Both/And
I wrote recently about a production of Godspell that I directed earlier this summer – a wonderful experience. But while watching rehearsals, I noted again a line in the Beatitudes section that was one of my assigned lines in the production I performed in years ago. Blessed are those who hunger . . . “and thirst for righteousness.”
“That’s justice, not righteousness,” my director Randy corrected
me in notes one day.
“Yep. Check the script.”
And he was right. And I got my gander up a bit. Because I
had memorized the Beatitudes long ago, and that verse says “righteousness”.
Whatever, Mr. Tebelak. Just change the words of scripture to say what you want
it to say.
Except he didn’t really do that. The Greek word is dikaiosyne,
and it can apparently be translated as either righteousness or justice. That’s
how closely related the two concepts are.
Which brings me back to my viper post (which you can click there to read).
You see, there has been a big divide in the Church about
these ideas. There is one branch of the Church that is all focused on righteousness.
We need to be right with God! We are sinners headed for eternal punishment!
And our sinful behavior is evidence of that. Get cleaned up! Come to Jesus!
And yes, this is all true.
But then there’s the Social Justice branch of the Church.
They are all about justice. Take care of the poor! Condemn the
oppressors! Welcome the stranger! We need to make a just society! We’ll make
that happen!
And this is true, too.
They are BOTH true. They are both dikaiosyne. We just
have a hard time doing both.
Yes, we need RIGHTEOUSNESS. We need to be right with God.
And being right with God results in right behavior. But what was the right
behavior Jesus said we’d be known by? Feeding the poor, visiting the sick and
imprisoned, freeing the oppressed . . . how did we forget all those verses?
And yes, we need JUSTICE. We need to bring God’s kingdom to
earth now.
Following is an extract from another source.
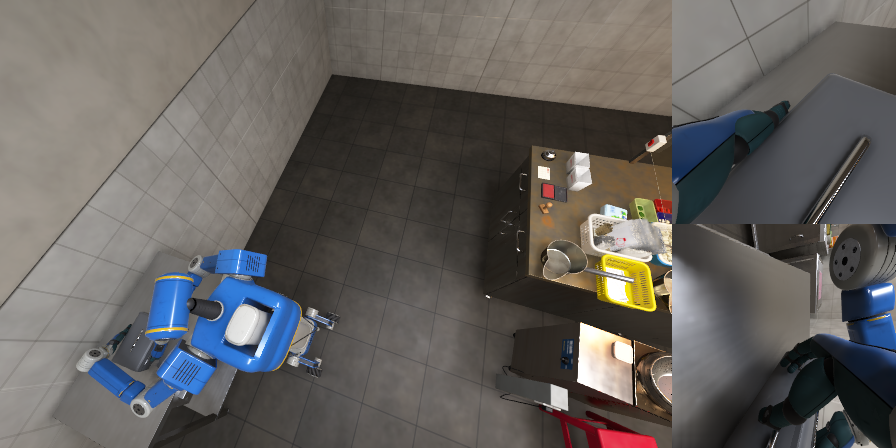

But y’all . . . nonbelievers are doing good deeds like that, too. Aren’t we supposed
to be different from them? What is supposed to set us apart? Might it be our
righteousness? Our right standing with God. That should make us markedly -- VISIBLY -- different from the rest of the world. And are we?
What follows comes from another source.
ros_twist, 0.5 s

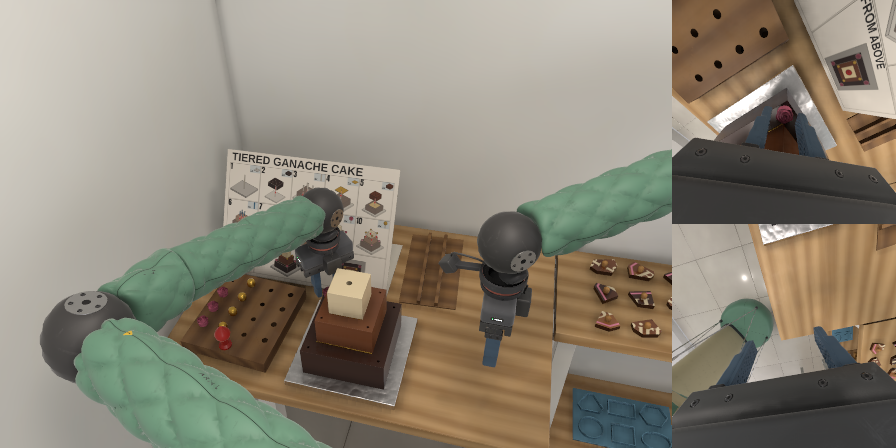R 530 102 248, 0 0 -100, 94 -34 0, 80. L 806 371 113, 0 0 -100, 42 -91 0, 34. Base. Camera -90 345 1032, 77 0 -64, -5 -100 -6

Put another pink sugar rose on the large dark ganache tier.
Our righteousness should result in justice. Our
justice-making should flow from our righteousness. We need to be concerned
about ourselves and our own right standing AND the world and its right
standing. This seems to be asking a lot of us -- like we might need the three arms the woman has in the ChatGPT picture above. Sigh . . .
I guess if it were easy to do, Jesus wouldn’t have needed to
die to save us from ourselves.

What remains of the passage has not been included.